On Thursday, May 24, 2018; Food and Agriculture Organization of the UN in Washington DC and the Embassy of Slovenia in the US have partnered to mark the occasion of the first World Bee Day with a round table discussion titled "A Call for Global Action". The event started off with a short film presentation commissioned by the FAO and Slovenian Ministry of Agriculture and Forestry "Imagine a world without bees" and was attended by representatives of governments, NGOs, research centers, artists, beekeepers and general public.   

Mr. Vimlendra Sharan, Director, FAO Liaison Office for North America, highlighted the importance of bees and other pollinators for sustainable agriculture, improving food security and fighting hunger. He emphasized importance of multinational guidelines and national policies that will need to appropriately address all issues concerning large declines in populations in recent years and what needs to be done in order to secure their and our survival for the future. He thanked Slovenia for its initiative of adopting the World bee Day at the UN, to raise awareness about bees as the ambassadors of all pollinators.

The Ambassador of Slovenia Mr. Stanislav Vidovič, that followed with a keynote remarks, first recognized the key role of Food and Agriculture Organization of the United Nations that have supported the initiative from its inception to fruition last December at the General Assembly. He touched upon Slovenian view of bees and pollinators in general for its diverse agriculture and biodiversity, as well as the importance to keep survival of pollinators on the top of the agenda on the world stage. He continued that a call for a global action needs to encompass wide spectrum of actors and we have to do more to connect beekeepers with science institutes for research and development, a broad spectrum of NGOs, national governments to develop and implement appropriate policies but also crucially include industries, in particular agricultural sector, which will eventually need to adopt more sustainable practices.

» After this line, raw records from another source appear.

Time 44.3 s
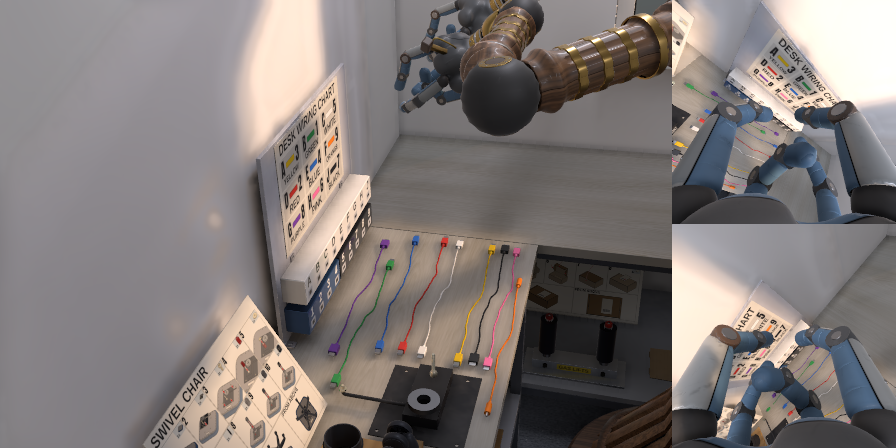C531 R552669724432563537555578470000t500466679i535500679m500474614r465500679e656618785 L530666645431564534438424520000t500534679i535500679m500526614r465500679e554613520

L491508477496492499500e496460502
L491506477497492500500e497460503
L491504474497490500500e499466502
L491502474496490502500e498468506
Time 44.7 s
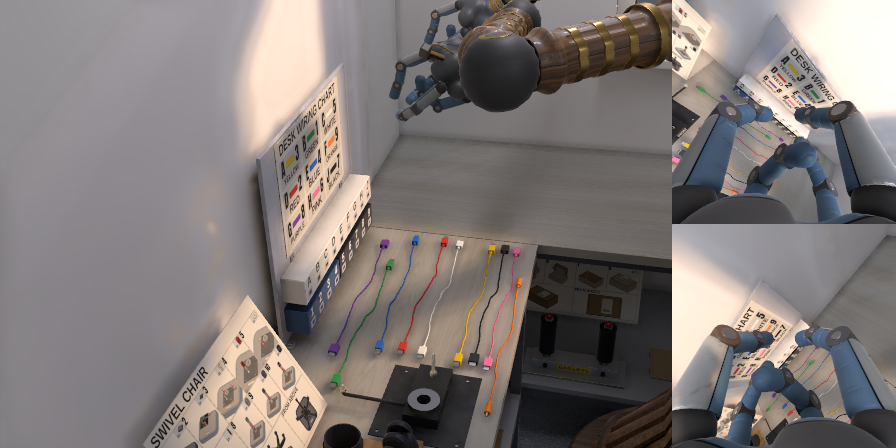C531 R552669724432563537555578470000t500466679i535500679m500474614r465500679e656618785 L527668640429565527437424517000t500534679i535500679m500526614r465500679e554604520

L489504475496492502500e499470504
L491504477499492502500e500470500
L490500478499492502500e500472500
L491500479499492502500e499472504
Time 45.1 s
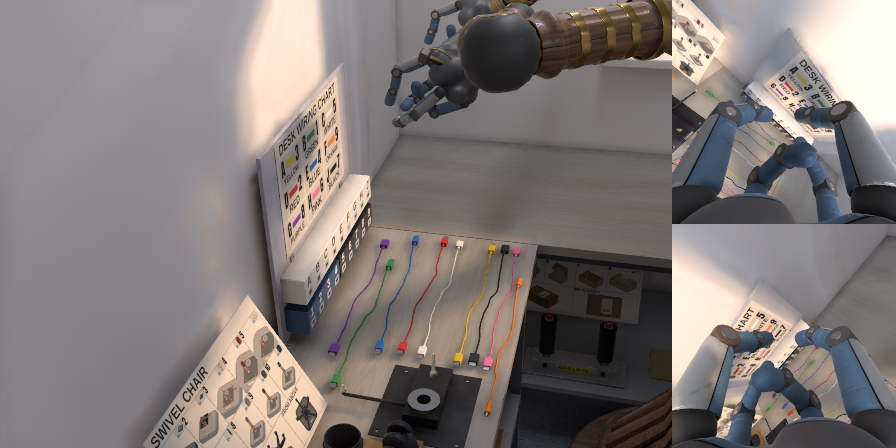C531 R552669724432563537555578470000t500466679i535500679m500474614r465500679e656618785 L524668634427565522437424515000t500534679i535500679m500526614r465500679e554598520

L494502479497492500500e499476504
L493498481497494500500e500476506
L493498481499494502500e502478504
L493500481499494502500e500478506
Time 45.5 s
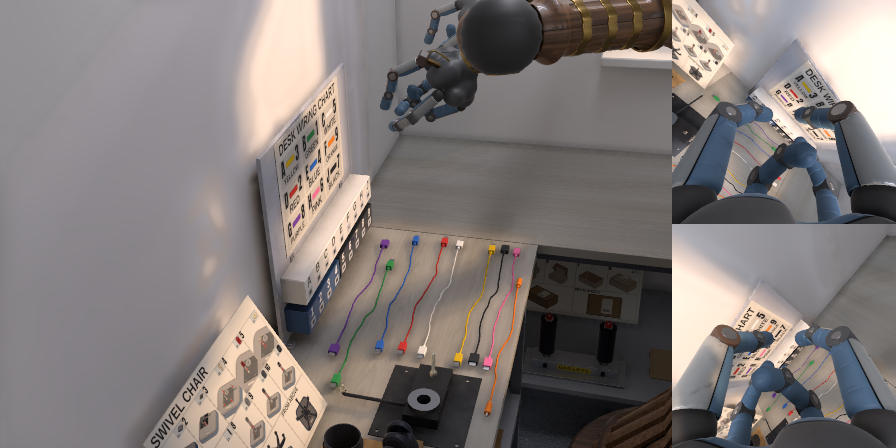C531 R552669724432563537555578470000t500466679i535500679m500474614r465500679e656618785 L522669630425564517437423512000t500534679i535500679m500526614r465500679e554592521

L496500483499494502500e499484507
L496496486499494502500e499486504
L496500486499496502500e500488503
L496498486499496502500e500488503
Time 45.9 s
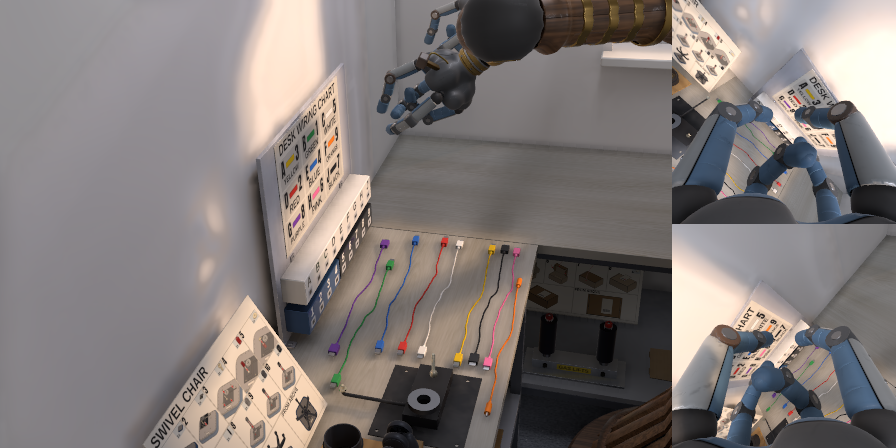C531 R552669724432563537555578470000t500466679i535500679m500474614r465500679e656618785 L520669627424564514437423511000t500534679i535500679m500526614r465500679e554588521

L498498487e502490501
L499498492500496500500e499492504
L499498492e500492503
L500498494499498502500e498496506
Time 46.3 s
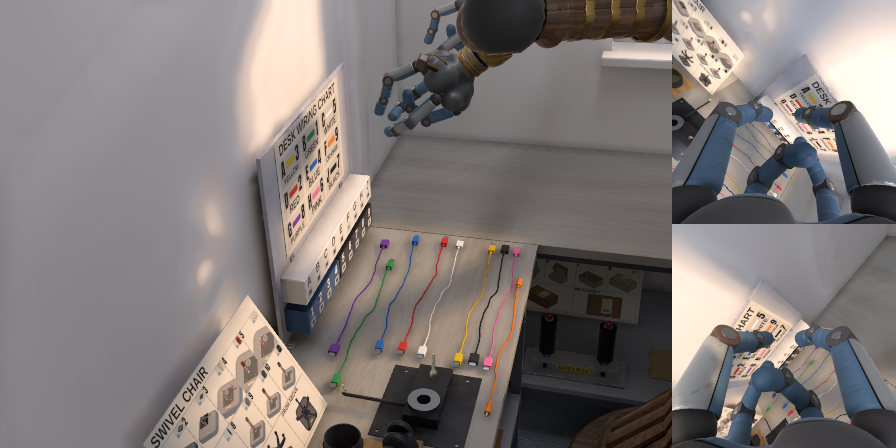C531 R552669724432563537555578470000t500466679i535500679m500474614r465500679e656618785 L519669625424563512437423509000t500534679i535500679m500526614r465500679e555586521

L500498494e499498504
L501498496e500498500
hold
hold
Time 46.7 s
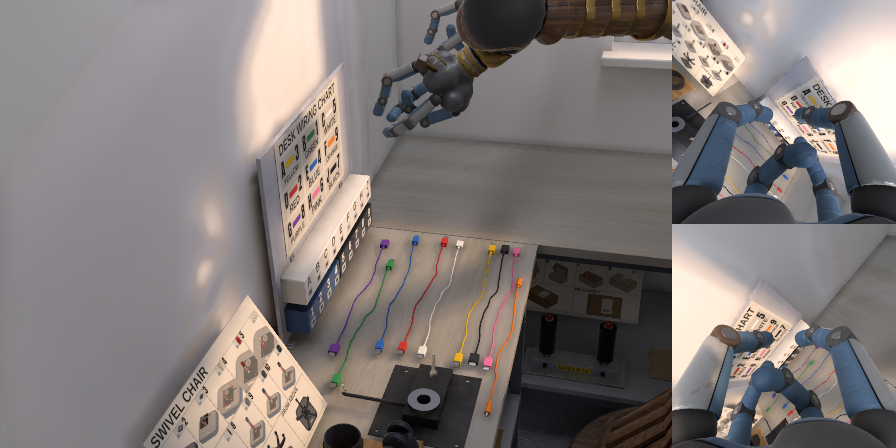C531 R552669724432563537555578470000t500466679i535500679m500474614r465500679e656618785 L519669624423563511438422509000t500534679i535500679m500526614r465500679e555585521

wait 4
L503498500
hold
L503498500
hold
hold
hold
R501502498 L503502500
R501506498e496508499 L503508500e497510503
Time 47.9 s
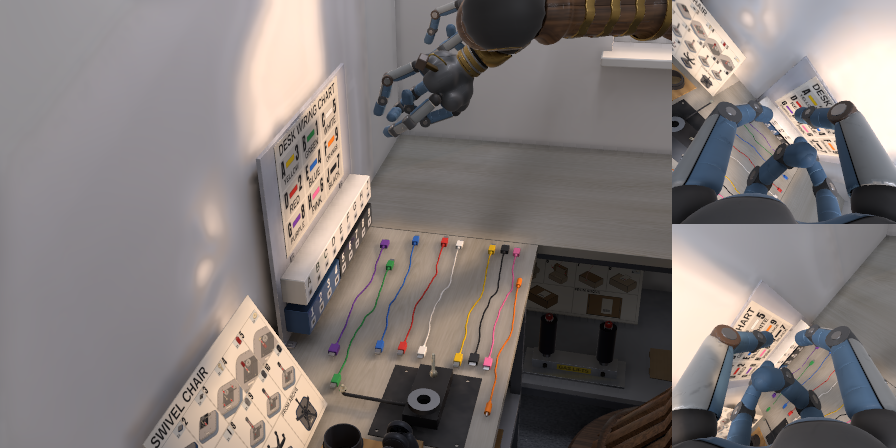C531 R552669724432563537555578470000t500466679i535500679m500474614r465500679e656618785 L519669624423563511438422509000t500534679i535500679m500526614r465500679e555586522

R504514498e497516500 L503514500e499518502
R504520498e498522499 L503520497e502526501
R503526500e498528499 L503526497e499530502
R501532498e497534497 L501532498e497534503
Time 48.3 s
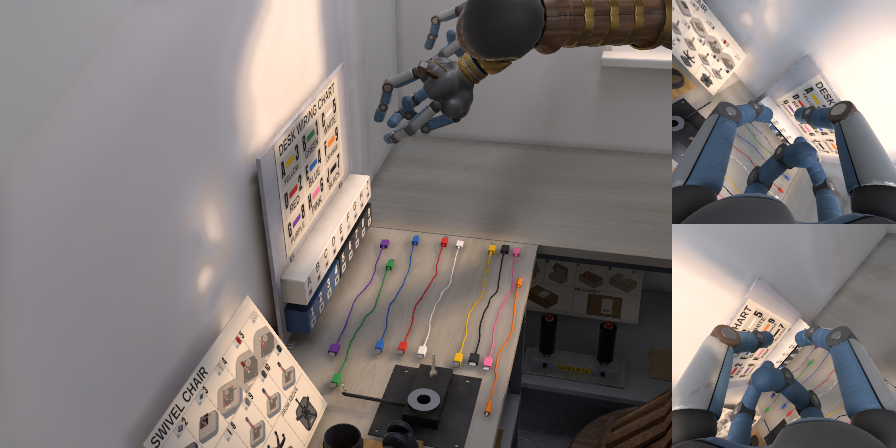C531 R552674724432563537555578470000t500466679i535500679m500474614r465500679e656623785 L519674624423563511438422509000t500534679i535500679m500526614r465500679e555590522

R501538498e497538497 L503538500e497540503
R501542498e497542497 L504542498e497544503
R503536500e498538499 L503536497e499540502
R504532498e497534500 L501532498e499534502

A number of panelists and other representatives participated in a lively discussion that was moderated by Nabeeha M. Kazi, President & CEO, Humanitas Global, including Val Dolcini President & CEO of the Pollinator Partnership, Leda Huta, Executive Director of the Endangered Species Coalition, Dr. Jay Evans, Research Leader of the USDA-ARS Bee Research Lab as well as Carolina Starr from the FAO Rome office via video-link. The discussion centered from what can be done on the local basis to increase habitat for pollinators, including many thousand species of American wild-bees to how to engage with NGOs or science centers or go about adopting the right policies that will have meaningful results. The panelists agreed that to promote coordinated world-wide action, more uniformly collected data is needed from all the regions of the world to analyze what is happening and look for solutions. So far only about 40 countries are complying with the FAO guidelines. By the end of this year FAO aims that member states will adopt an Action Plans for the protection of pollinators and sustainable agriculture that will ensure not only survival of bees and pollinators but also protection, ensuring they can thrive in the future. World Bee Day is an initiative that can raise public awareness of the importance of pollinators.